= Antero Olin =

Finnish visual artist (born 1948)

 Antero Olin (born June 30, 1948) is a Finnish visual artist, best known as a printmaker (graphic artist). Born in Sysmä, Finland, he lives and works in Helsinki and also in Budapest, Hungary. Italy, especially Rome has always been important working site for him.

Olin's first drawing and painting teachers were prof. Unto Pusa and Urho Lauanne in Helsinki (1965–1969). He continued his studies in Lahti, Finland (1967–1969), but only while studying in Stockholm (1970–71), in Royal Swedish Academy of Arts, he found, as a printmaker, his artistically and technically completed style of making his prints.

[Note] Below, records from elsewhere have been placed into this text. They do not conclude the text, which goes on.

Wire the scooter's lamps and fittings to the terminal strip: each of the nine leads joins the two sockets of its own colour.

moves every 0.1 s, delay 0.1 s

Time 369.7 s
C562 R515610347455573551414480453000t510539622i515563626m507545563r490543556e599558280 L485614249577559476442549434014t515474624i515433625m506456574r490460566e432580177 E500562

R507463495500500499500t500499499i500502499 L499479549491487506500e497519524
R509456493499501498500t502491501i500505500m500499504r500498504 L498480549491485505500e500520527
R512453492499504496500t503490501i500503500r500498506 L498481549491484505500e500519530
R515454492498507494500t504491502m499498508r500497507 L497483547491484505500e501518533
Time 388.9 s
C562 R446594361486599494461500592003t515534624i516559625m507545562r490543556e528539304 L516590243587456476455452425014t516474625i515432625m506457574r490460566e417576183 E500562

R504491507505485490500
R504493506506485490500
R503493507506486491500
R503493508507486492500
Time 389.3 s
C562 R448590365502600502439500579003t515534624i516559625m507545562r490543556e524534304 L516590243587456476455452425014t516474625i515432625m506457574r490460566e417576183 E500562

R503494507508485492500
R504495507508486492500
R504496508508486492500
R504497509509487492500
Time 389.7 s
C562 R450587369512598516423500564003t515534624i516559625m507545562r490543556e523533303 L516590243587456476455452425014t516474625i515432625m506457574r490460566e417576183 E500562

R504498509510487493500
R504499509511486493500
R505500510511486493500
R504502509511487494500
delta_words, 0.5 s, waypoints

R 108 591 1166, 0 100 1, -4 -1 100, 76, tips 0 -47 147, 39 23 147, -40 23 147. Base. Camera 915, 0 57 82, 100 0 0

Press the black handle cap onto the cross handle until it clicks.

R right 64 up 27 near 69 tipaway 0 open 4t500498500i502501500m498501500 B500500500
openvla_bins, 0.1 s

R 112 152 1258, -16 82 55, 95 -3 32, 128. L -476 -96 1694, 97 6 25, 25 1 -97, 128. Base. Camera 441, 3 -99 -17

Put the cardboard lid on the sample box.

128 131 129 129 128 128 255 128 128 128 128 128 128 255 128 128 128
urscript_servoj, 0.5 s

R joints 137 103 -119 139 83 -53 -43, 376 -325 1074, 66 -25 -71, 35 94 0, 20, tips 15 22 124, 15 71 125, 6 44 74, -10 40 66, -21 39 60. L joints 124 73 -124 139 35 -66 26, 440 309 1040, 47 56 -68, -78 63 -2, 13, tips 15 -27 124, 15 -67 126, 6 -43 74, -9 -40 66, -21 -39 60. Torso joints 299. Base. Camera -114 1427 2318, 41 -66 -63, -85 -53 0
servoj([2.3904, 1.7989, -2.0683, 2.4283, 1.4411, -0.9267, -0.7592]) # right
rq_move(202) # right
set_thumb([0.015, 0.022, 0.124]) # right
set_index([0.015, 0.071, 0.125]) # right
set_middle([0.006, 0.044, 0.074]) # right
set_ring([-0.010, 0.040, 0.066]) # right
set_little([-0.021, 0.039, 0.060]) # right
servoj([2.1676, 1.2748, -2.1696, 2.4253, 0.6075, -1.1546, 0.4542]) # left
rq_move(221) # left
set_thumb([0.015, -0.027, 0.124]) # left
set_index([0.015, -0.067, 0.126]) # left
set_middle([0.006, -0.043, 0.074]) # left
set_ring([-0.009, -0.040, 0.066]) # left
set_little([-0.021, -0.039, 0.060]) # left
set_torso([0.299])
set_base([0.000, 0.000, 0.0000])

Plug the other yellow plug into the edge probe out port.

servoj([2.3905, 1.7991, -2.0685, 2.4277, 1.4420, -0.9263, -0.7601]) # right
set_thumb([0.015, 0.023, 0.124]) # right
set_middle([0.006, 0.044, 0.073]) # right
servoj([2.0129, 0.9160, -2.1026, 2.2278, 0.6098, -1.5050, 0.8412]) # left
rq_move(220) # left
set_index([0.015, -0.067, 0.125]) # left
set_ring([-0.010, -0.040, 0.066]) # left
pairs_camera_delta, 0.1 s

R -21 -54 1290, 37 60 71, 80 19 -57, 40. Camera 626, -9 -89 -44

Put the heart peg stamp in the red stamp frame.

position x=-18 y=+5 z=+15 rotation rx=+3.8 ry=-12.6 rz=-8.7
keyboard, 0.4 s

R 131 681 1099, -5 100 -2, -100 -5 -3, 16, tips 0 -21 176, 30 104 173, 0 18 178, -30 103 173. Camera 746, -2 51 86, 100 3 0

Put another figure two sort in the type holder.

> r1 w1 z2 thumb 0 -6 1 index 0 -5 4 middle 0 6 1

He began teaching of the arts already in 1974 in the Finnish Academy of Fine Arts, where he stayed until 1983. Since he has continued teaching throughout the period of his career and played an active role within artists organisations.

Olin's works were on public display at exhibition the first time in 1968. Since then, his works have been shown all over the world in hundreds of events, exhibitions and competitions. Similarly, his works are placed in most of the world's major collections.

==Awards and recognitions==
- The Finnish State Prize he received in 1971 and 1975.
- He has received numerous awards in several European countries, Taiwan and USA,
- The Finnish Artist Grant he received in 1979 and 1983 - 1987.